Twilight - III: Beneath Trident's TombAlthough they would no doubt be horrified at being labelled a supergroup, US black metal collaborative Twilight are comprised of some of the leading, or should that be darkest lights in the US underground. Featuring Imperial of Krieg, Wrest of Leviathan, Stavros Giannopoulos of The Atlas Moth and the evergreen Sandford Parker of Minsk and Corrections House, Twilight boast an impressive line-up of experienced musicians well versed in the dark arts. The recent addition of Sonic Youth guitarist Thurston Moore to the band raised more than a few eyebrows given his supposedly ‘mainstream’ pedigree, but it was the acrimonious departure of Nachtmystium mainman and long-term Twilight member Blake Judd, amid accusations of theft and plagiarism that was the real cause for alarm. So, can this rather dysfunctional family of misfits hold it together on what will be Twilight’s final album?

The first thing to say is that listening to “III…” is like being slowly and mercilessly smothered in thick black tar chock full of twisted mechanical shapes produced in the result of an explosion in one of the dread-haunted factories that feature in the fiction of obscure US horror author Thomas Ligotti. Parker, aided by Moore has coated the record in a layer of harsh, abrasive noise and restless, disorientating power electronics that go off like grenades frequently and without warning. This gives the riffs of Giannopoulos a sluggish, lurching quality, like a hunchback dragging his latest kill back to his lair, as the pounding beat of opening track ‘Lungs’ demonstrates. ‘Oh Wretched Son’ follows in a disorientating mire of decaying melodies that almost call to mind images of Botch playing on the set of Eraserhead before the first blasting section hits home with the force of an industrial machine powering brutally to life and as you are enveloped in Imperial’s grotesque shrieks, Wrest’s powerful drumming and a wall of distortion the whole thing feels horrifyingly life-affirming.

The apocalyptic doom riffs and marching, vaguely militaristic electronica of ‘Swarming Funereal Mass’ would be enough to convince anyone that those earlier feelings were well off the mark and that life is in fact not worth living. This track, penned by Wrest feels utterly bereft of hope, a solitary march to the gallows that soon degenerates into a howling cacophony of despair and bleakness. And we’re not even halfway through yet. ‘Seek No Shelter Fevered Ones’ is the first taste we have of the post metal that sheened previous release “Monument to Time End” with its slowly meandering riff snaking through the murk like some malign serpent before the pace increases again, aided by Wrest’s one-two punch percussion and sound effects that sound like a robot having its head twisted off. A similar theme is explored in the grim collapse and crush of ‘A Flood of Eyes’ where the blast part approaches white noise regions of distortion before we are finally discarded down the well with the skittish noise coda of ‘Below Lights’, a particularly unpleasant treat courtesy of Parker.

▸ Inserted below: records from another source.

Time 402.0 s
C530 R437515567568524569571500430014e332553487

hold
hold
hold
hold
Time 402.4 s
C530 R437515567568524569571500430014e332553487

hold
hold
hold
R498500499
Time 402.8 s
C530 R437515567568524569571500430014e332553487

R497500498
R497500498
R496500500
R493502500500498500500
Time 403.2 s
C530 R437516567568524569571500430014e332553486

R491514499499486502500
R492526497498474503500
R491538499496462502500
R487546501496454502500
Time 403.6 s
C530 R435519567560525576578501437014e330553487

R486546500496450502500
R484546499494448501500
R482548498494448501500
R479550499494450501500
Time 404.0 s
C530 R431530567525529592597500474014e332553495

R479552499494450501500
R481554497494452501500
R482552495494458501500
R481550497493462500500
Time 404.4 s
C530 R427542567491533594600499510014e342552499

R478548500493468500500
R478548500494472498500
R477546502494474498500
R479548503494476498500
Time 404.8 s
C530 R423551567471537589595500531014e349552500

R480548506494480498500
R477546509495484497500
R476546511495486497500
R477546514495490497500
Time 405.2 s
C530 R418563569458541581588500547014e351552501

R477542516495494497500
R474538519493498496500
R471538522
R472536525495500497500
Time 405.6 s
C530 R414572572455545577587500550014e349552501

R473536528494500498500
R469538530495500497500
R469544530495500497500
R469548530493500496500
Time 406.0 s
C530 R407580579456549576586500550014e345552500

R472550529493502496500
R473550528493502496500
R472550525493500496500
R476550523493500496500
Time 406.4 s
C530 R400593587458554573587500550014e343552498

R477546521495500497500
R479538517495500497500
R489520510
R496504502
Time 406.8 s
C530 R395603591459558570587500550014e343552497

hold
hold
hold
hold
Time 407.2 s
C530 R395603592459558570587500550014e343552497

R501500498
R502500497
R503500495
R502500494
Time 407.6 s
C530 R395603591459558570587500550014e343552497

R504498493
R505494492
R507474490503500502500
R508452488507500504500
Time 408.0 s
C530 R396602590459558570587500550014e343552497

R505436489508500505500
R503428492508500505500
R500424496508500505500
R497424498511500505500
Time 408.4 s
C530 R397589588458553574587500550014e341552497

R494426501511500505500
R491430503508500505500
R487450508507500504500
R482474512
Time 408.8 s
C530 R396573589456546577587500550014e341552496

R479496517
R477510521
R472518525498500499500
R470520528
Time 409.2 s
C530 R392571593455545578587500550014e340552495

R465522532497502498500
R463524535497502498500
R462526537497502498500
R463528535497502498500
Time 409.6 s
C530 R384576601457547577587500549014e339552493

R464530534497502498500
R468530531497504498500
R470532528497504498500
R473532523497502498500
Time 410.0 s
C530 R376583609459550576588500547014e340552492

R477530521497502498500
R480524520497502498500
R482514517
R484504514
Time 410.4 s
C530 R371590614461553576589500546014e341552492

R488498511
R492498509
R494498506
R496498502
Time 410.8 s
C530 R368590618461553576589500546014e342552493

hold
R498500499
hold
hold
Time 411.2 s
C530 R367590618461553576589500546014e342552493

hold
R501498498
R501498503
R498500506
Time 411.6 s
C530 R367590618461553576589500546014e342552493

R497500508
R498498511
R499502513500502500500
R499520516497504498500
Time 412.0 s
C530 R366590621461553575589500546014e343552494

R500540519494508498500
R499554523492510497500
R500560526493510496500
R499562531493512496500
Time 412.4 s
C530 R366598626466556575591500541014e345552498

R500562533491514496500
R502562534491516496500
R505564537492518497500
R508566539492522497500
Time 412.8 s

Clocking in at a mere forty-one minutes, “III: Beneath Trident’s Tomb” is no long drawn out endurance test like the latest release from The Ruins of Beverast, which explored a different kind of darkness, but it is an experience of similarly unnerving proportions. The mad geniuses who concocted this record have drawn on their own personal demons and scorn for this foul planet to produce something as ugly as the world they see around them. This is what lurks on the other side of the stone, behind the white picket fences, a coalesced pile of swarming disgust that should remain hidden but has an inexorable will of its own. Far harder to get into than the previous album, and much more geared towards noise than black metal, this is a fitting swansong and a firm ‘fuck you’ to poseurs and those who seek to betray you. Whether they’ll change their mind and re-group in a few years remains to be seen but if not, “III: Beneath Trident’s Tomb” is an appropriately unpleasant epitaph.